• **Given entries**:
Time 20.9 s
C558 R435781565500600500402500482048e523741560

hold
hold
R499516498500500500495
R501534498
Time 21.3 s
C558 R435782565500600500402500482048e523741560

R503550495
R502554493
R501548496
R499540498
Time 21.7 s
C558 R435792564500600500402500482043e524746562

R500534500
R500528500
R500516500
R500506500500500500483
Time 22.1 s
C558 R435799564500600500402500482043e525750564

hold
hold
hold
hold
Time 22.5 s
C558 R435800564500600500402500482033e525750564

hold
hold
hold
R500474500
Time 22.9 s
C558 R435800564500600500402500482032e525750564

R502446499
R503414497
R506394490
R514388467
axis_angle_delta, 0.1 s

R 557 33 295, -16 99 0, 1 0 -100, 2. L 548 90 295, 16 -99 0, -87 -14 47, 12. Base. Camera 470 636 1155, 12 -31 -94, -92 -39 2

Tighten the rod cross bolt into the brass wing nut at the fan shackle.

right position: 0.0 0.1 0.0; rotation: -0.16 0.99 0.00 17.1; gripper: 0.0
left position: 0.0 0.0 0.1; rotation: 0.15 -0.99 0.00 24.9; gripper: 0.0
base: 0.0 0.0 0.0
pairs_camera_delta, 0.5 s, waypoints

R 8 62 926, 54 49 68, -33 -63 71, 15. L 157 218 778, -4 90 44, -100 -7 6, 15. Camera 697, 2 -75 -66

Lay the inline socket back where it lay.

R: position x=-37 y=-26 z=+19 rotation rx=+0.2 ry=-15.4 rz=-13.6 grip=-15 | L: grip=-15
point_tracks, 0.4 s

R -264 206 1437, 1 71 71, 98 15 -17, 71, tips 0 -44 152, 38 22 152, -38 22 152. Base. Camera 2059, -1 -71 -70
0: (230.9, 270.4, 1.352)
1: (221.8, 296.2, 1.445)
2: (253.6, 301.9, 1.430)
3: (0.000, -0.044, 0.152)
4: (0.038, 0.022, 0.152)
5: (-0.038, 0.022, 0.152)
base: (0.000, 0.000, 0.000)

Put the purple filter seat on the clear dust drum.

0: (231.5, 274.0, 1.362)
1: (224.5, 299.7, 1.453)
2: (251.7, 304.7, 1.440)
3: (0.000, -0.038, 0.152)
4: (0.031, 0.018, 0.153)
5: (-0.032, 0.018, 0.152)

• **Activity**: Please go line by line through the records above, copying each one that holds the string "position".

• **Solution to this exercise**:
right position: 0.0 0.1 0.0; rotation: -0.16 0.99 0.00 17.1; gripper: 0.0
left position: 0.0 0.0 0.1; rotation: 0.15 -0.99 0.00 24.9; gripper: 0.0
R: position x=-37 y=-26 z=+19 rotation rx=+0.2 ry=-15.4 rz=-13.6 grip=-15 | L: grip=-15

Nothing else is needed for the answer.